Jakarta, MKOnline - Kepercayaan atau trust kepada kurator menjadi pijakan dan kunci utama dalam penunjukan kurator. Sehingga, permohonan Pemohon yang mempersoalkan Pasal 15 ayat (3) UU No. 37 Tahun 2004, khususnya frasa “Kurator yang diangkat sebagaimana dimaksud pada ayat (1) harus independen, tidak mempunyai benturan kepentingan dengan Debitor atau Kreditor…”, bukanlah persoalan konstitusionalitas. Namun, kalaupun ada kerugian, hal itu hanyalah persoalan penerapan pasal bukan dikarenakan rumusan yang multitafsir.
Demikian dinyatakan oleh perwakilan Pemerintah, Mualimin Abdi, dalam sidang pengujian Undang-Undang tentang Kepailitan dan Penundaan Kewajiban Pembayaran Utang pada Selasa (22/3) pagi, di Ruang Sidang MK. Sidang dengan nomor perkara 78/PUU-VIII/2010 ini telah memasuki agenda mendengarkan keterangan Pemerintah, DPR, dan saksi/Ahli dari Pemohon dan Pemerintah. Pada kesempatan itu, Pihak DPR tidak hadir.
Mualimin menambahkan, ketentuan dalam pasal tersebut tidak sedikitpun bermaksud menguntungkan salah satu pihak saja. Pengaturan itu, lanjutnya, malah berfungsi untuk melindungi kepentingan hukum debitor maupun kreditor serta para pihak terkait secara seimbang. “Tidak merugikan debitor dan tidak memberikan perlakuan yang berlebihan pada kreditor,” tegasnya.
Penunjukan kurator oleh Pengadilan Niaga, menurut Mualimin, bertujuan untuk melakukan pemberesan harta pailit guna menyelesaikan hak dan kewajiban kreditur maupun debitur secara seimbang dan adil.
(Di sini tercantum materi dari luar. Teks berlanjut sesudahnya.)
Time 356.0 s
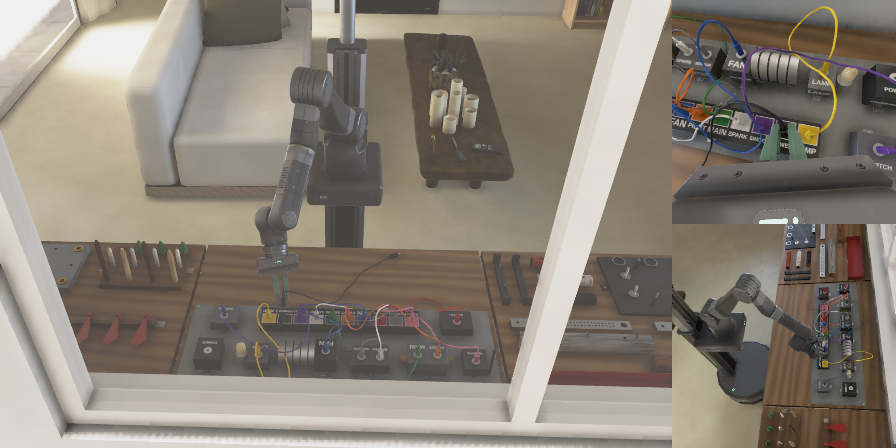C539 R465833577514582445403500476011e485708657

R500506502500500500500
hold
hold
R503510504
Bahkan, dalam hal penggantian kurator, menurut dia, Pengadilan Niaga bersifat pasif, yakni hanya mengabulkan permohonan dari debitor maupun kreditor.
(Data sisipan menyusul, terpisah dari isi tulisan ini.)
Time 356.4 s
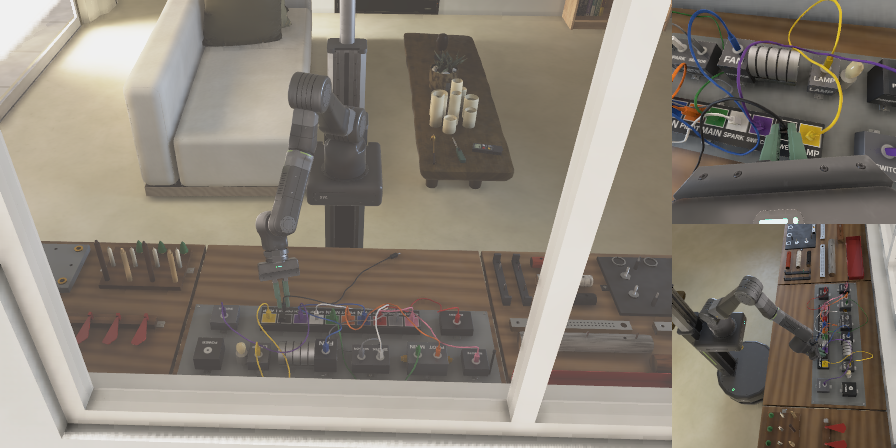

Selain itu, sambung Mualimin, ketentuan tersebut juga dimaksudkan untuk memberikan kepastian dan perlindungan hukum kepada para pihak yang berkepentingan dalam proses pemberesan harta pailit. Menurutnya, setidaknya ada tiga hal yang menjadi pertimbangan dalam hal ini. Pertama, untuk menghindari perebutan harta debitor apabila dalam waktu yang sama ada beberapa kreditor yang menagih hutangnya kepada debitor.
Kedua, untuk menghindari adanya kreditor pemegang hak jaminan kebendaan yang menuntut haknya dengan cara menjual barang miliki debitor tanpa memperhatikan kepentingan para pihak lainnya, yakni debitor, kreditor, maupun pihak yang terkait. Ketiga, untuk menghindari kecurangan-kecurangan yang dilakukan oleh salah seorang kreditor atau debitor itu sendiri sehingga kreditur lainnya dirugikan. “Atau adanya perbuatan curang dari debitor untuk melarikan hartanya,” ujar Mualimin.
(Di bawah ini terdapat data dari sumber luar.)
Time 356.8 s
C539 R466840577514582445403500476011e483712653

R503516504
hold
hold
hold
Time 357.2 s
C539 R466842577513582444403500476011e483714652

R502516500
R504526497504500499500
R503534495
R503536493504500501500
Oleh karena itu, ia berkesimpulan, pasal atau ketentuan dalam pasal yang diuji tersebut tidaklah bertentangan dengan Pasal 27 ayat (2), 28D ayat (1), dan 28I ayat (2) UUD 1945 sebagaimana didalilkan oleh Pemohon, malah sebaliknya telah memberikan kepastian dalam proses pengurusan dan/atau pemberesan harta pailit tersebut secara baik, cermat, tepat waktu, saling percaya, dan fairness baik terhadap debitur, kreditur maupun pihak terkait.
Untuk selanjutnya, Mahkamah akan langsung menggelar sidang pembacaan putusan. Karena Pemohon, yang tediri dari Endang Srikarti Handayani (Pemohon I), Sugeng Purwanto (Pemohon II), dan Sutriono (Pemohon III) tidak menggunakan haknya untuk menghadirkan saksi ataupun ahli. “Saya serahkan kepada MK,” ungkap Endang yang juga diamini oleh Pemohon lainnya. (Dodi/mh)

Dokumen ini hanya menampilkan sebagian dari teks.